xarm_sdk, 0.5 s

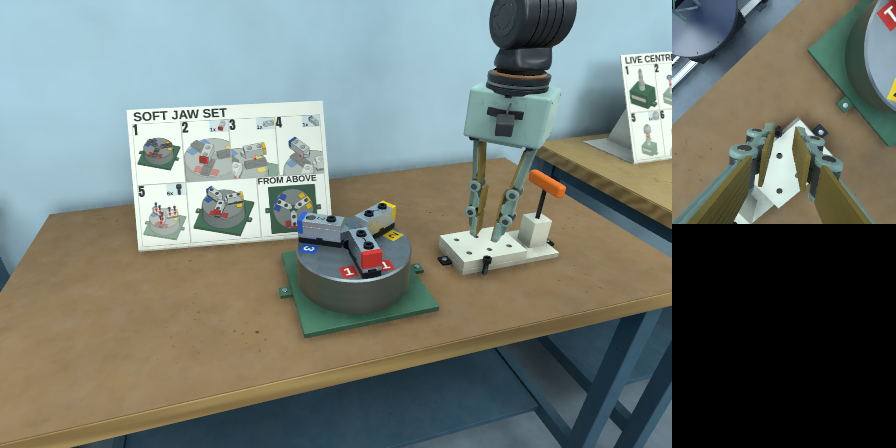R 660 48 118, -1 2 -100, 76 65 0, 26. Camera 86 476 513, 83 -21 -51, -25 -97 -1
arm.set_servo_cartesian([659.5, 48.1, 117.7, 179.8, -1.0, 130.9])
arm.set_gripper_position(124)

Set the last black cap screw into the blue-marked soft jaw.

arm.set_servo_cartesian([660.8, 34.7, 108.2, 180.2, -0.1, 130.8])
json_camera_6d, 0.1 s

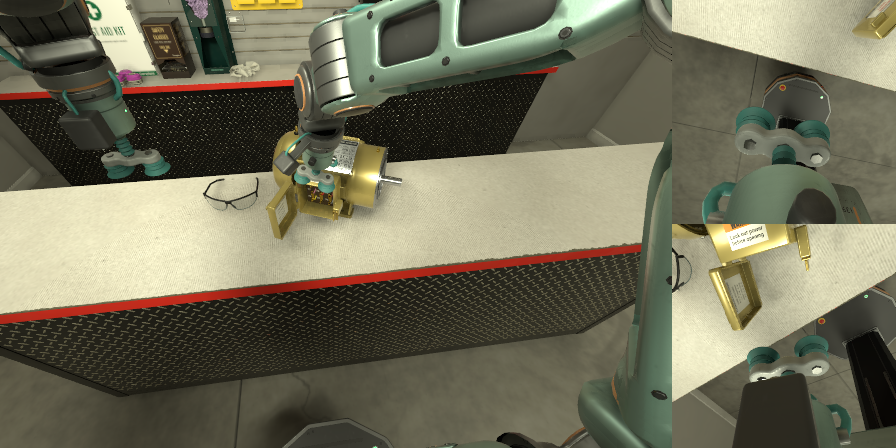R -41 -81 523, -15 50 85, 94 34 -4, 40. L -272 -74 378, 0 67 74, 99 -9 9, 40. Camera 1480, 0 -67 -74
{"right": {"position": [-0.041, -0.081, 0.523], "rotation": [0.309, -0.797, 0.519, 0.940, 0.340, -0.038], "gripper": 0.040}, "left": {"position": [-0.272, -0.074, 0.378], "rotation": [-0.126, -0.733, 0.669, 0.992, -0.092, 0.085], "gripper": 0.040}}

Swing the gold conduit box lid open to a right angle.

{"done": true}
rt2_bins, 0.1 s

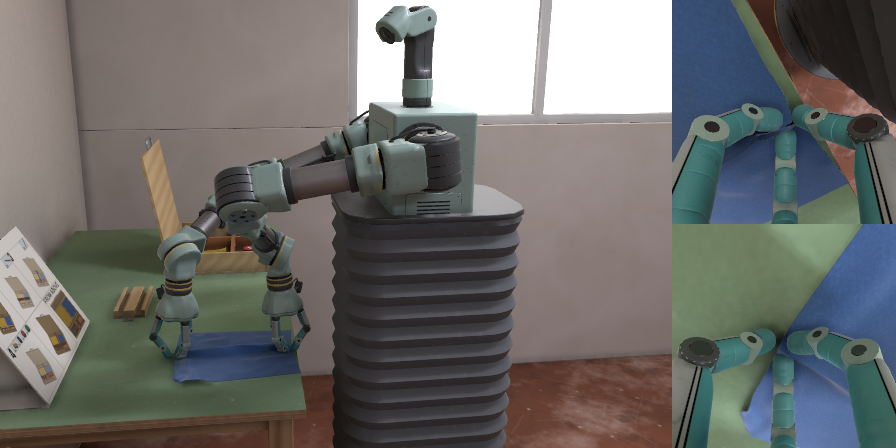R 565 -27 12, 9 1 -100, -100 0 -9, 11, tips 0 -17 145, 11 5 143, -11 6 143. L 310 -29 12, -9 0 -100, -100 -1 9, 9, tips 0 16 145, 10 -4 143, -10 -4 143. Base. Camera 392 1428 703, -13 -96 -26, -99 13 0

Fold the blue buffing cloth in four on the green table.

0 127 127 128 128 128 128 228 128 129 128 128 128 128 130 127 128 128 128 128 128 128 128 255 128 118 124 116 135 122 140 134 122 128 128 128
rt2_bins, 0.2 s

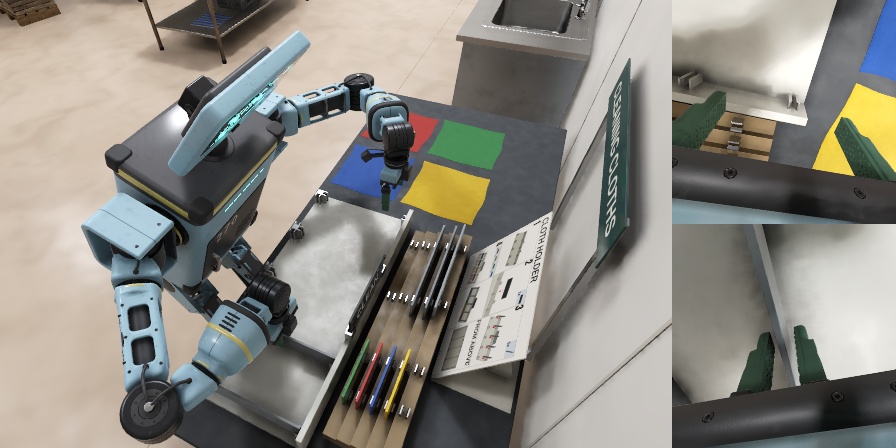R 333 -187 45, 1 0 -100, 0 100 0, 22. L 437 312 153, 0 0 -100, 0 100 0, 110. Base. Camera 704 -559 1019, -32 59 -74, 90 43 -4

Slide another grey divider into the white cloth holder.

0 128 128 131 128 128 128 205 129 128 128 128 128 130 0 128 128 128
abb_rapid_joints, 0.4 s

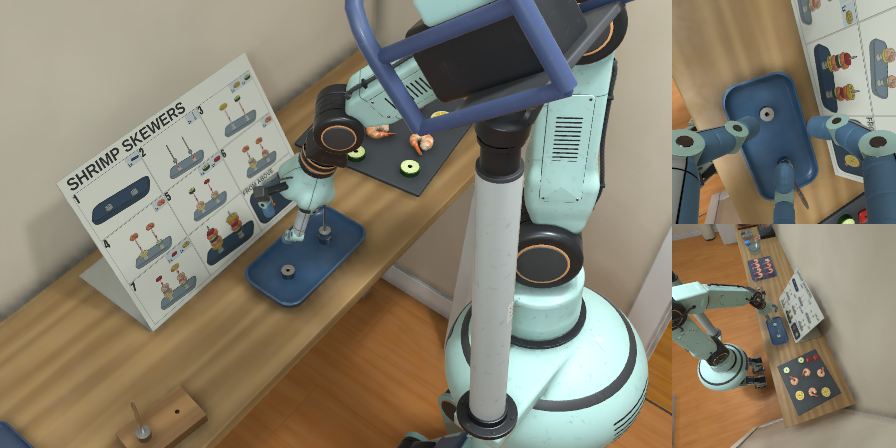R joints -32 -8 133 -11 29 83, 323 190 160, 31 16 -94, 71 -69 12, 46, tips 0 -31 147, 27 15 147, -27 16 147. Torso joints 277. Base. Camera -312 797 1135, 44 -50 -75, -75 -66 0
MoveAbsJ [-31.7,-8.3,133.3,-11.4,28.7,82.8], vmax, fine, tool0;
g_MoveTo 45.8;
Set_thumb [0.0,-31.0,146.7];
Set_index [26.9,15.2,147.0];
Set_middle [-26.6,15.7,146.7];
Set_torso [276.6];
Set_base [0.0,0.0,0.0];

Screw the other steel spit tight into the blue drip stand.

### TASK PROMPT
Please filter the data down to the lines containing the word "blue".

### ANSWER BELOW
Set the last black cap screw into the blue-marked soft jaw.
Fold the blue buffing cloth in four on the green table.
Screw the other steel spit tight into the blue drip stand.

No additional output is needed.